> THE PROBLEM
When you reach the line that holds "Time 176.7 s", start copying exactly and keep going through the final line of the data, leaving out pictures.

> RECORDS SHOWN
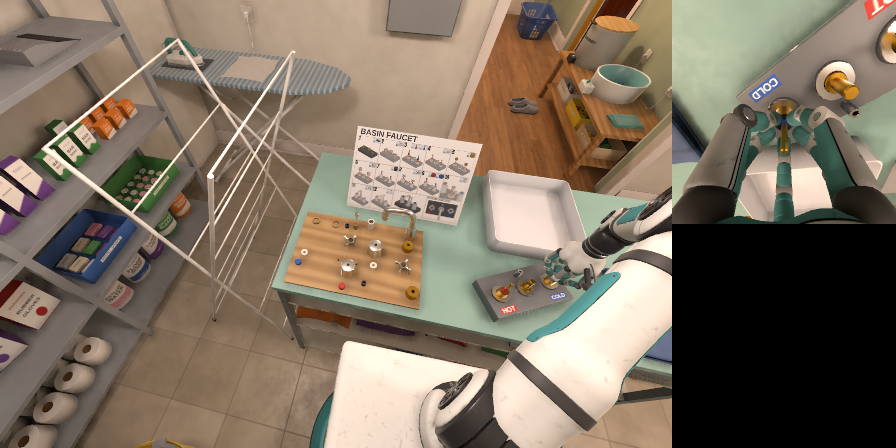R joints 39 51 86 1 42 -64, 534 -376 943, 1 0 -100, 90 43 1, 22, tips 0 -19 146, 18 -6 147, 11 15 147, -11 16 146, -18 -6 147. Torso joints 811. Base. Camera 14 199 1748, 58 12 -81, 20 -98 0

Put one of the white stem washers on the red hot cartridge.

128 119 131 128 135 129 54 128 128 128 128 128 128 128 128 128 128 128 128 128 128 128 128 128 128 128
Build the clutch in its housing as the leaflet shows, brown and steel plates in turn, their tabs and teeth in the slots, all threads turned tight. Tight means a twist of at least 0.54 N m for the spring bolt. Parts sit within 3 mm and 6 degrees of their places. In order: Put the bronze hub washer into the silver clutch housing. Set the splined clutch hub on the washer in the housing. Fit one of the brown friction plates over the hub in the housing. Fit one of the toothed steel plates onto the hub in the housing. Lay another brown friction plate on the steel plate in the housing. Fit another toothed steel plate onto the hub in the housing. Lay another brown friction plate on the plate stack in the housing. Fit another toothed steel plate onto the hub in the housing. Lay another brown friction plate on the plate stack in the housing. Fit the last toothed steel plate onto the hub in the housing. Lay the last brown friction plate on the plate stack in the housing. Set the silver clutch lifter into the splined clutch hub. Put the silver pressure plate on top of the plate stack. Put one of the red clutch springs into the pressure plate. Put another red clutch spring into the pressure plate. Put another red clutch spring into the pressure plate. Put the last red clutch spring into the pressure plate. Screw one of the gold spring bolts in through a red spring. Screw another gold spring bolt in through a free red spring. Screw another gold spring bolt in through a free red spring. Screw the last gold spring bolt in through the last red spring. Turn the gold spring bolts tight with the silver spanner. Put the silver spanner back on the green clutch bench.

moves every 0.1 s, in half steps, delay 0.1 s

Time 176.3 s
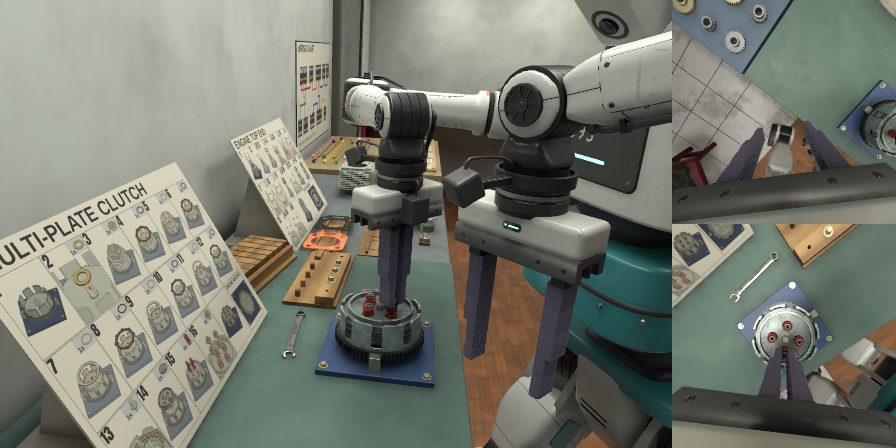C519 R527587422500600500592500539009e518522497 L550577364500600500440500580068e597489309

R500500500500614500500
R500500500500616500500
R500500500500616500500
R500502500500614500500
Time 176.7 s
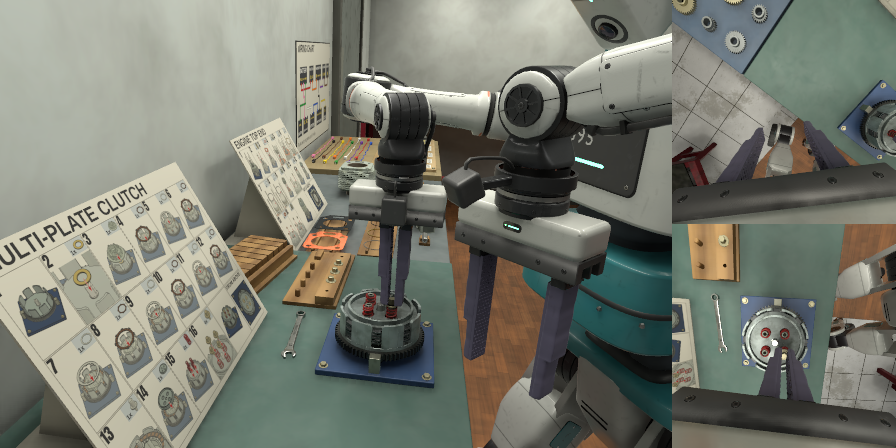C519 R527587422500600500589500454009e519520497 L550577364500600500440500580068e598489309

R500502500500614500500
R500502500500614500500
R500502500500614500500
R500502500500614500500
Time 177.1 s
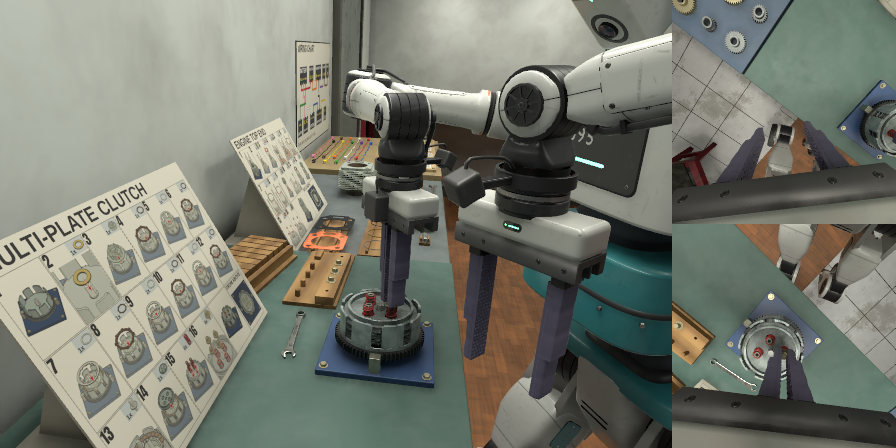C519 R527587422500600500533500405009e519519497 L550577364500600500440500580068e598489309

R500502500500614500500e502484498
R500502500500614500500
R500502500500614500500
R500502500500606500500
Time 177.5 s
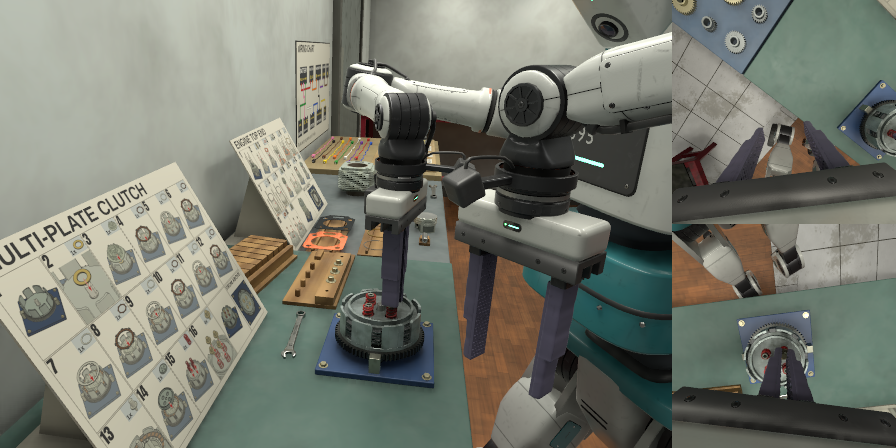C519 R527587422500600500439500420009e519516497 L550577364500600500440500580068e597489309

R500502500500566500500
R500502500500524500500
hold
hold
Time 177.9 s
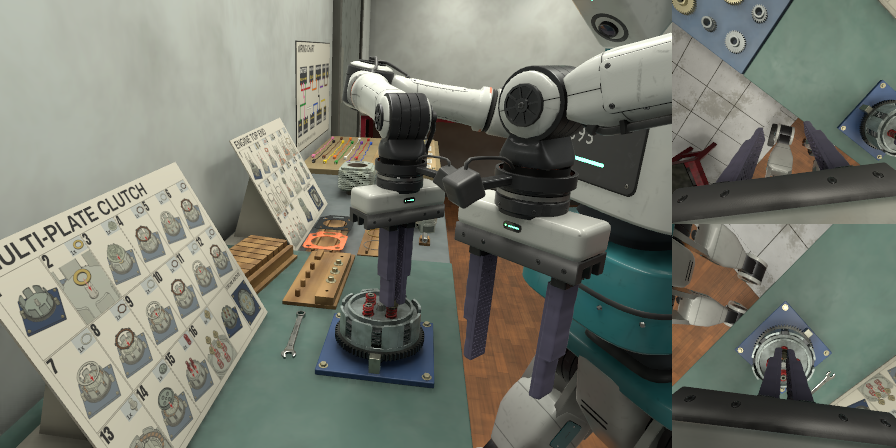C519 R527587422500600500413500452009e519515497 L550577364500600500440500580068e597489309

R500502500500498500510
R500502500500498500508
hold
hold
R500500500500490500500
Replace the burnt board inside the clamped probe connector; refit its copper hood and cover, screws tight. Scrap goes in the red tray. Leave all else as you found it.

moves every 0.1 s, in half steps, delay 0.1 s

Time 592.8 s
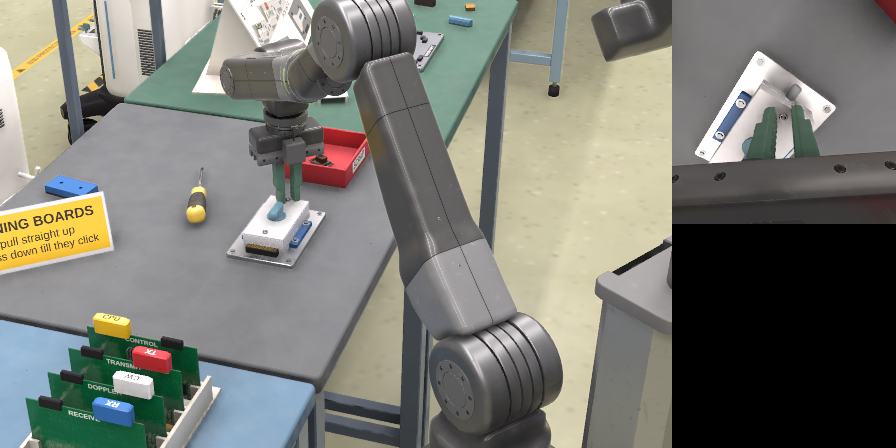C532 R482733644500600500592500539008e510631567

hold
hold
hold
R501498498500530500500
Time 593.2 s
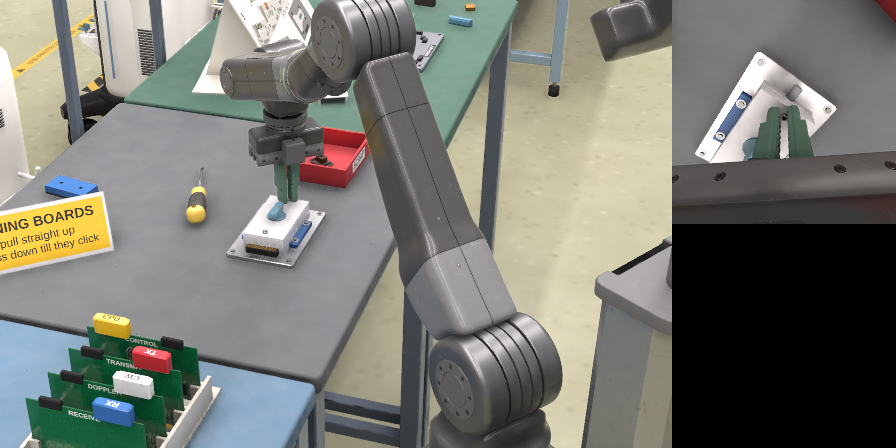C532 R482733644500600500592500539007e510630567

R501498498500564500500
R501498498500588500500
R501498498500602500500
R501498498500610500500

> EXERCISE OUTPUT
Time 176.7 s
C519 R527587422500600500589500454009e519520497 L550577364500600500440500580068e598489309

R500502500500614500500
R500502500500614500500
R500502500500614500500
R500502500500614500500
Time 177.1 s
C519 R527587422500600500533500405009e519519497 L550577364500600500440500580068e598489309

R500502500500614500500e502484498
R500502500500614500500
R500502500500614500500
R500502500500606500500
Time 177.5 s
C519 R527587422500600500439500420009e519516497 L550577364500600500440500580068e597489309

R500502500500566500500
R500502500500524500500
hold
hold
Time 177.9 s
C519 R527587422500600500413500452009e519515497 L550577364500600500440500580068e597489309

R500502500500498500510
R500502500500498500508
hold
hold
R500500500500490500500
Replace the burnt board inside the clamped probe connector; refit its copper hood and cover, screws tight. Scrap goes in the red tray. Leave all else as you found it.

moves every 0.1 s, in half steps, delay 0.1 s

Time 592.8 s
C532 R482733644500600500592500539008e510631567

hold
hold
hold
R501498498500530500500
Time 593.2 s
C532 R482733644500600500592500539007e510630567

R501498498500564500500
R501498498500588500500
R501498498500602500500
R501498498500610500500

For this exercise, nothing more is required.